KinderCare Names Tom Wyatt CEO, Replacing Paul Thompson

KLC
December 03, 2025

KinderCare Learning Companies announced that Tom Wyatt will return as chief executive officer, effective December 2, 2025, and will also continue as chairman of the board. Wyatt’s second tenure follows a brief hiatus after he stepped down in June 2024; he will lead the company through a period of strategic expansion while Paul Thompson, the outgoing CEO, remains on the board to support the transition.

Wyatt’s previous decade‑long leadership saw KinderCare grow from a regional provider to the nation’s largest early‑childhood operator, steering acquisitions of Rainbow Childcare in 2018 and the Crème de la Crème School in 2022. Those deals expanded the company’s geographic footprint and added high‑margin brand portfolios, setting the stage for the current focus on early‑childhood and before‑/after‑school programs and employer‑sponsored care initiatives.

Financially, KinderCare reported a 0.8% year‑over‑year revenue increase to $676.8 million in the third quarter of 2025, driven by double‑digit growth in its core early‑childhood and before‑/after‑school segments. However, operating income fell and margins compressed, largely because same‑center occupancy slipped and enrollment trends weakened across the U.S. market. The company’s guidance for the full year was lowered for revenue, adjusted EBITDA, and adjusted EPS, reflecting management’s concern over slower enrollment recovery and a high fixed‑cost base that amplifies margin pressure.

Management emphasized the strategic rationale for Wyatt’s return.
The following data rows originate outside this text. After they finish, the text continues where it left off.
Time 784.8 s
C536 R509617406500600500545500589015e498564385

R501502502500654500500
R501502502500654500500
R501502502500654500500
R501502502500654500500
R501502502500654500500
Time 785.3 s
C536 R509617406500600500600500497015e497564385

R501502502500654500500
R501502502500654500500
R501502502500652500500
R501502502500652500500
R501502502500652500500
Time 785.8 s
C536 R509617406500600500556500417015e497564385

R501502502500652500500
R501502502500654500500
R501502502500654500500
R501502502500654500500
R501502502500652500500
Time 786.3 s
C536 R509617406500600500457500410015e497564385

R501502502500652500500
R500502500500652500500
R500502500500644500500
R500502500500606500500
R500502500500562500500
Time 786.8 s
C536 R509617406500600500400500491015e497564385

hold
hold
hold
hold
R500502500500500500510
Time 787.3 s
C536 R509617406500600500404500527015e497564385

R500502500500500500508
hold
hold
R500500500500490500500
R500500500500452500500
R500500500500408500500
Lead independent director Jean Desravines said, “Tom’s transformative leadership and unique experience with KinderCare make him the right person to lead the Company through this next important phase of growth and expansion of our portfolio of brands.” Wyatt added, “I am optimistic about the future of this great organization and excited to be asked by the Board to return as CEO to help position us for growth and fully realize our role in building confidence in children, families and the future we share.” Paul Thompson, the outgoing CEO, noted, “It has been an honor to serve for 10 years on the executive team at KinderCare, including as CEO. I look forward to seeing the next phase of KinderCare’s journey.”

Analysts have responded cautiously. Morgan Stanley downgraded KinderCare to “Equalweight” from “Overweight,” citing enrollment deterioration and margin compression, while Barclays reiterated a “Hold” rating and lowered its price target. The market reaction reflects concern that the company’s high fixed‑cost structure makes it vulnerable to occupancy swings, and that the recent guidance cuts signal a more conservative outlook for revenue and profitability.

Strategically, Wyatt’s return is intended to accelerate growth in the company’s core segments and to deepen employer‑sponsored care programs, but the ongoing enrollment headwinds and margin pressures suggest that the leadership change is a corrective measure rather than a purely growth‑driven move. The company’s focus on expanding early‑childhood and before‑/after‑school services, coupled with a disciplined approach to cost control, will be critical to restoring confidence among investors and stakeholders as KinderCare navigates a fragmented and competitive market.